Normal levels of coagulation factors in neonates are generally lower, which lead to prolonged clotting times, namely
prothrombin time and activated partial thromboplastin time. These tests are frequently requested in neonatal intensive care units, and altered values are commonly found. However, these coagulation factor deficiencies are physiologic. Developmental hemostasis is a process that leads to the progressive increase of coagulation factor levels from birth to adulthood.
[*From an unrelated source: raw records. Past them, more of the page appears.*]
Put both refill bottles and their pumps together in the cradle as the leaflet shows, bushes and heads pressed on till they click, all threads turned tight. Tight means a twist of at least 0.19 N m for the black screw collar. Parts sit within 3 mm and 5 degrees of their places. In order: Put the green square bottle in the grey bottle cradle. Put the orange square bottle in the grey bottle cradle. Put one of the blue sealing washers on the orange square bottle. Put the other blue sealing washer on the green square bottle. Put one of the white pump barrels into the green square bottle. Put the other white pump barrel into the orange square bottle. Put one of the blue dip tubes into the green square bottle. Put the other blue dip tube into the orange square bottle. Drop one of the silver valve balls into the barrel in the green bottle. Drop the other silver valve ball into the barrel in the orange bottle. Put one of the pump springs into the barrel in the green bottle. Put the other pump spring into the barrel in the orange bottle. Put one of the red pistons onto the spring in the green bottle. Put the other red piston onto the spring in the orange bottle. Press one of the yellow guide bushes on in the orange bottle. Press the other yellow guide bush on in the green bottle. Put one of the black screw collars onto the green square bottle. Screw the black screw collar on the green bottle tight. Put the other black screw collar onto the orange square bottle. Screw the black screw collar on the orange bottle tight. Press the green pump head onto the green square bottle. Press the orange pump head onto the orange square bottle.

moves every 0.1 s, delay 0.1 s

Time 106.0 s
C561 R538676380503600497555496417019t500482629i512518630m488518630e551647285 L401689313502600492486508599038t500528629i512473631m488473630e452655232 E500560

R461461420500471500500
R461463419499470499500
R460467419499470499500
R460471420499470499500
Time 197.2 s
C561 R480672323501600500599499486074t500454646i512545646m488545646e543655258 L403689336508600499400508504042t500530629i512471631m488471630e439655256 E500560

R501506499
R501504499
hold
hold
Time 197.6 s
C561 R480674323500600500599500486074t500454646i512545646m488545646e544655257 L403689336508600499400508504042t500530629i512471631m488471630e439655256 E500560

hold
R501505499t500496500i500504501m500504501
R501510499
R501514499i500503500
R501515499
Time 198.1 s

It is crucial to define appropriate reference values for activated partial thromboplastin time, prothrombin time, and fibrinogen levels to avoid unnecessary transfusions. Physicians tend to prophylactically transfuse neonates in the presence of abnormal test results in an attempt to correct these deficiencies and decrease bleeding risk. As these changes are not associated with an increased risk of bleeding, namely intraventricular hemorrhage, most neonates do not require the transfusion of plasma products. In fact, transfusion of blood products has risks, and transfusion recipients should be carefully selected. This review aimed to determine the reference range values for fibrinogen and clotting times (prothrombin time and activated partial thromboplastin time) in neonates. Moreover, it was attempted to identify the specific indications for the transfusion of plasma derivatives. This review emphasizes the need for evidence-based reference ranges for coagulation tests (activated partial thromboplastin time, prothrombin time, fibrinogen), in preterm and full-term infants, as well as the importance of establishing universal guidelines for the transfusions of plasma products to ensure a standard clinical approach to this subject.